WESTLAKE, Texas–A software bug in a recent update of software at Compound, a decentralized finance (DeFi) platform, resulted in users being sent nearly $90 million-worth of cryptocurrency in error, leaving its CEO to beg for users to voluntarily return the money.
DeFi platforms are the latest threat to emerge to credit unions and banks, as they are designed to eliminate the role of financial institutions as middlemen. They instead rely on “smart contracts” between users that are governed completely by computer code.
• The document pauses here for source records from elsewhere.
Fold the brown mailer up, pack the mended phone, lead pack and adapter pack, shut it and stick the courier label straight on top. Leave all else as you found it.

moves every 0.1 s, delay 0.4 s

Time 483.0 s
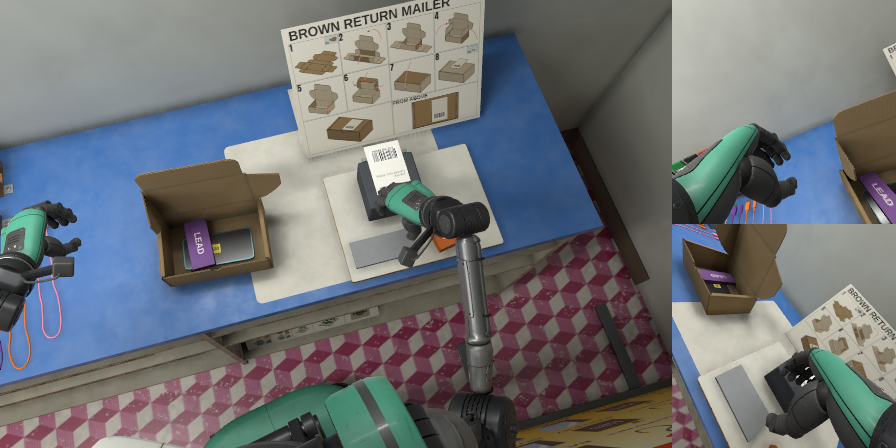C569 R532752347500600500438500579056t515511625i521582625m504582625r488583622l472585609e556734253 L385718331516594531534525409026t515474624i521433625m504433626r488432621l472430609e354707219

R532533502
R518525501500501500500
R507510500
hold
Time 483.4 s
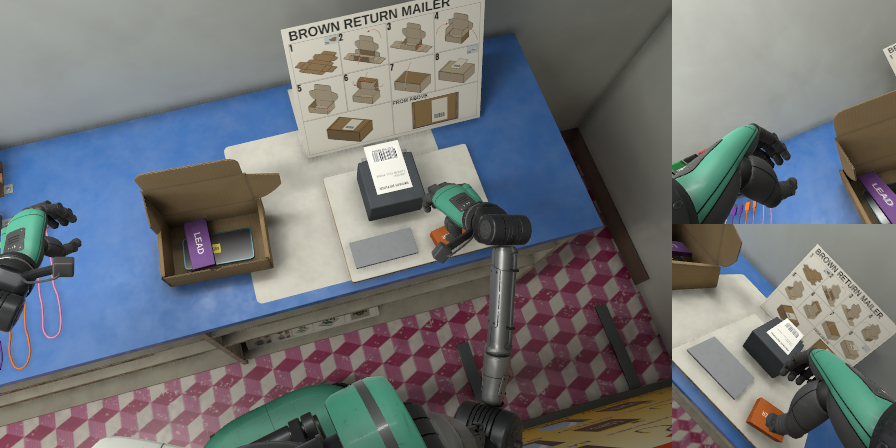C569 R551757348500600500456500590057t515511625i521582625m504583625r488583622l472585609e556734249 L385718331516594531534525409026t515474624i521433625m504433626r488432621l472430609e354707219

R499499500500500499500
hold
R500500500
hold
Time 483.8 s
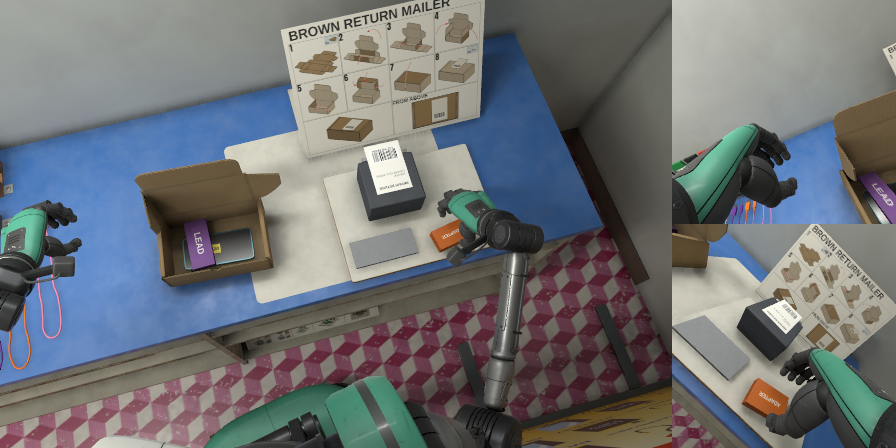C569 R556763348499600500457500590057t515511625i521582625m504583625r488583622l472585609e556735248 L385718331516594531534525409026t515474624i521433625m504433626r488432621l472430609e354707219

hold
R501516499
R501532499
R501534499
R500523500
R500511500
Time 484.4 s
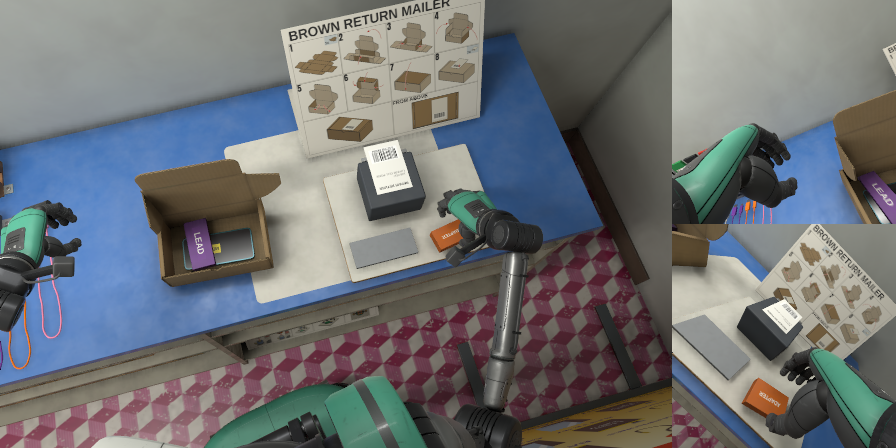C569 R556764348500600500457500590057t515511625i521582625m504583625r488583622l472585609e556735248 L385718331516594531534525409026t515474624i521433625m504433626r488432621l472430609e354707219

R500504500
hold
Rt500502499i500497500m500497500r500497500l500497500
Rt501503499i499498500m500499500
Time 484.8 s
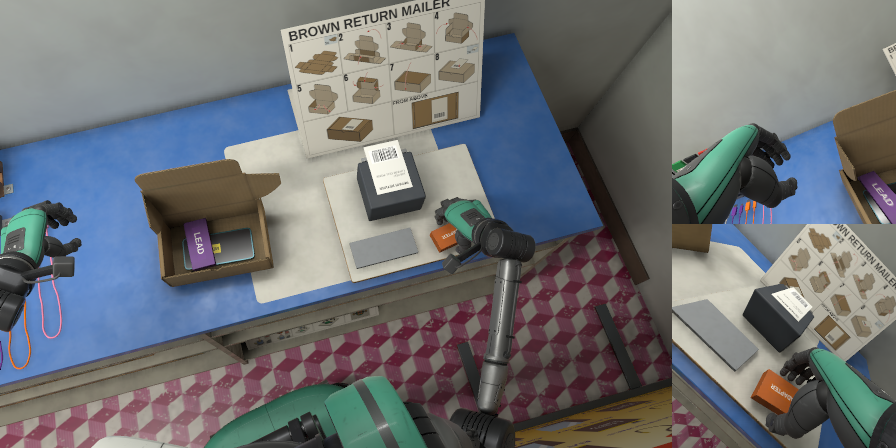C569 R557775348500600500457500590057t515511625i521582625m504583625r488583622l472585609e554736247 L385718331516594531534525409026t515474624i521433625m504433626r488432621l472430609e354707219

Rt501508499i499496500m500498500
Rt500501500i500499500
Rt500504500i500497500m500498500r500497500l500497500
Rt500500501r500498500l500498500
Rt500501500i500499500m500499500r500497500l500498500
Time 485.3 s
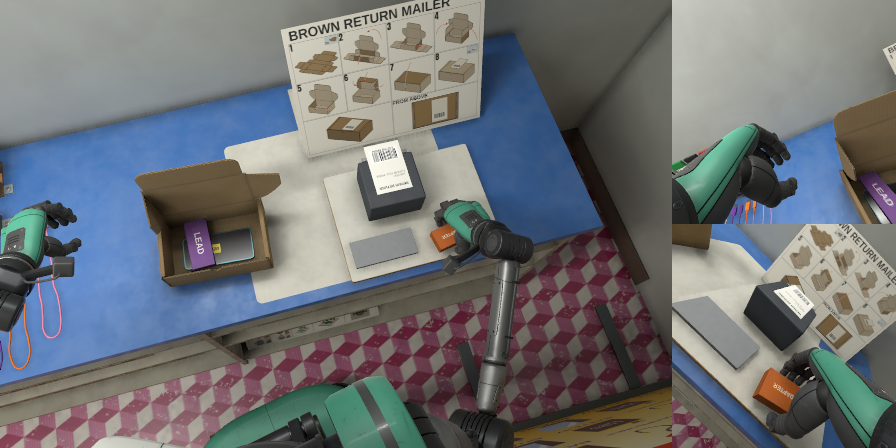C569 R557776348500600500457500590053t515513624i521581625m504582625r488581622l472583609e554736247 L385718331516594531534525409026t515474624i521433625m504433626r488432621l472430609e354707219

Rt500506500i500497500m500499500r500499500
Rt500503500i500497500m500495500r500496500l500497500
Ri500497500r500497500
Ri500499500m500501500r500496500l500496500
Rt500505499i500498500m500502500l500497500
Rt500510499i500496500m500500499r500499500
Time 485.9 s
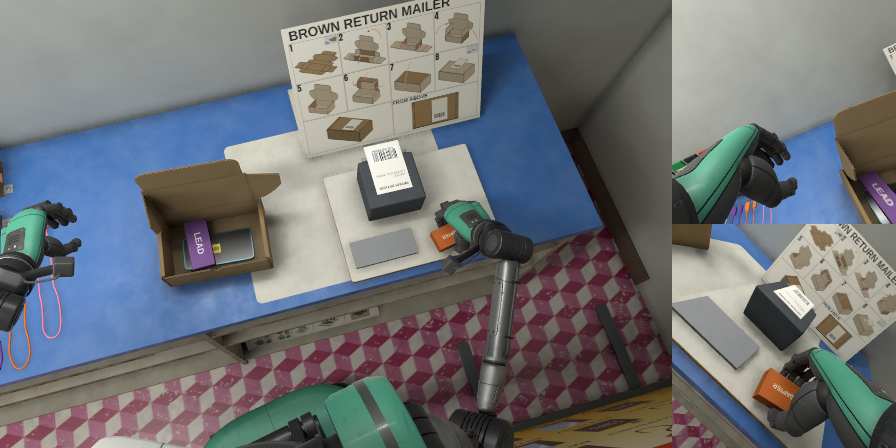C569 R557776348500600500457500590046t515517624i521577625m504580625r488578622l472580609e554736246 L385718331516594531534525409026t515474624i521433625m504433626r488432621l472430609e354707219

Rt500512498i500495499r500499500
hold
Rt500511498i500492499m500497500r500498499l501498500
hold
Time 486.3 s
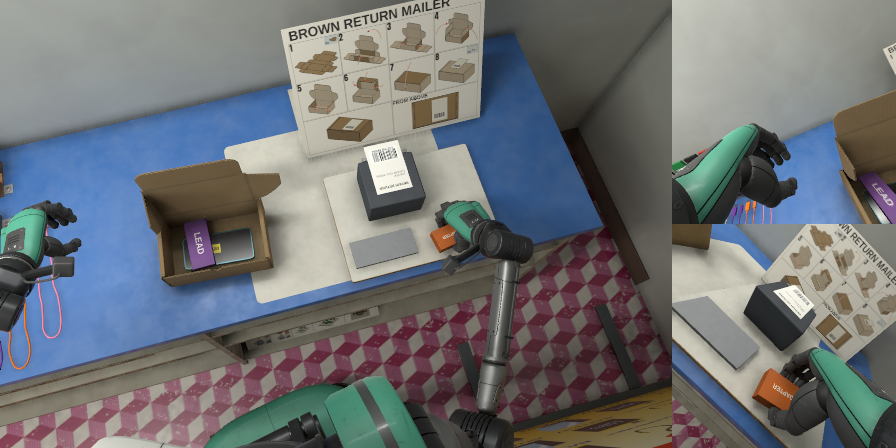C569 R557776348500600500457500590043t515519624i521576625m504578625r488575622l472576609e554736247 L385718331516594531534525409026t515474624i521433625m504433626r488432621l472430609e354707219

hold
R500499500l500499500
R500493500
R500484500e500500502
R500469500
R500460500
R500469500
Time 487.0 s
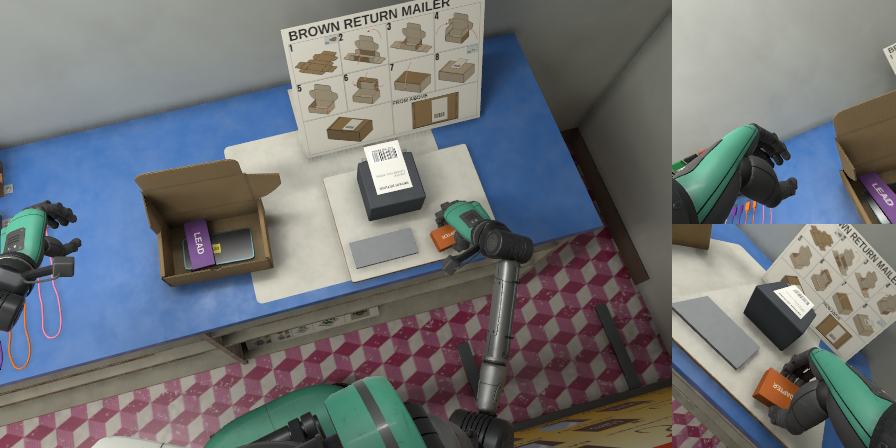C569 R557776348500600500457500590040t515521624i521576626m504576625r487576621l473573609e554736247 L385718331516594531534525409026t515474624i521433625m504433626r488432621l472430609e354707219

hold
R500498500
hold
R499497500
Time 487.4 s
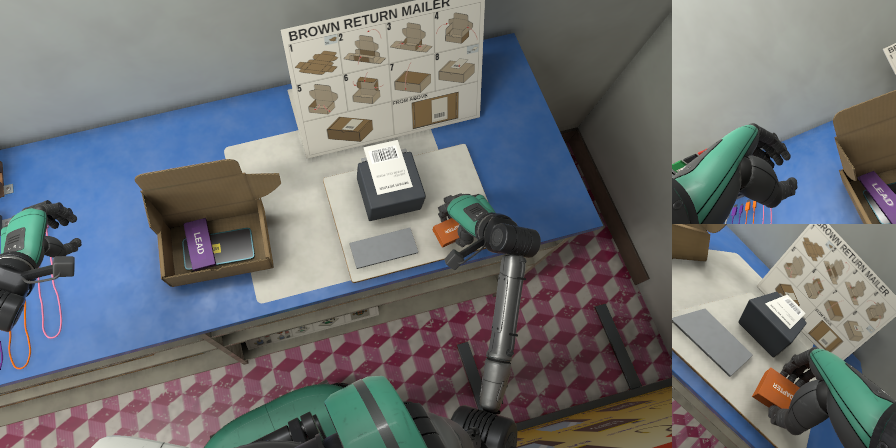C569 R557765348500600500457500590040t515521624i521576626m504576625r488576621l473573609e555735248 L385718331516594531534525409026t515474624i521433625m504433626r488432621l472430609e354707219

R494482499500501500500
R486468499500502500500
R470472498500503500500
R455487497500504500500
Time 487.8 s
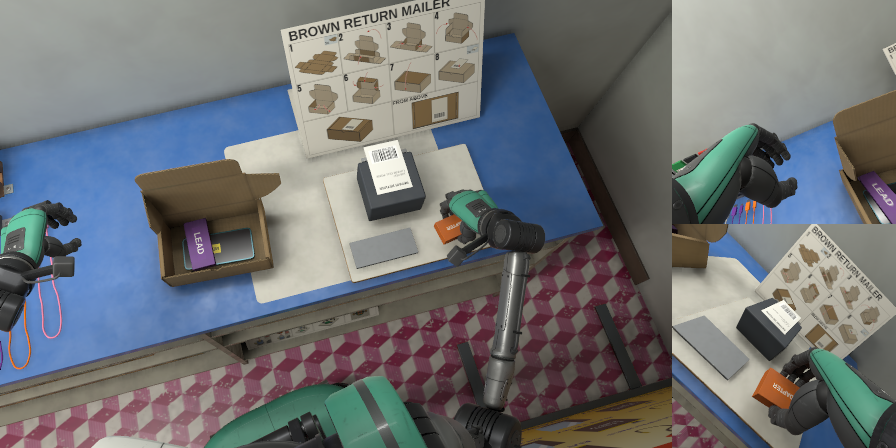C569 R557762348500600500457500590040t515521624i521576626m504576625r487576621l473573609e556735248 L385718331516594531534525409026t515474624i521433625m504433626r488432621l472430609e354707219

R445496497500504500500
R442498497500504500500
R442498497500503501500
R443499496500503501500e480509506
Compound is one of several DeFi platforms that allow users to lend out cryptocurrencies and earn interest. But unlike similar platforms, Compound isn’t run by a central company but rather by a distributed network of users utilizing smart contracts. Compound also distributes a token, called COMP, that gives users a say in how the protocol works and whose price on Friday was about $319 per coin, according to the company.
Source of Trouble
The trouble at Compound began when users approved an update to the company’s platform that contained a bug. Compound Labs CEO Robert Leshner said on Twitter the bug caused “too much” COMP to go to some users. But since the platform is decentralized and requires a waiting period, neither his company nor anyone else had the ability to pause distribution of the tokens, according to analysts.
Leshner said the impact was limited to 280,000 COMP tokens, which as of last week was about $89.3 million.
Leshner said in a statement the mistake indicates Compound’s protocol needs to have a lengthier review process and more community developers hunting for errors before changes are introduced.
Threats Made
After Compound users claimed the erroneous tokens, Leshner on Twitter threatened to reveal their identities to the Internal Revenue Service if they didn’t return most of them. He later apologized for the threat.
The company said the error didn’t endanger users’ funds, but analysts said it will hurt perceptions of trust and reliability in DeFi solutions.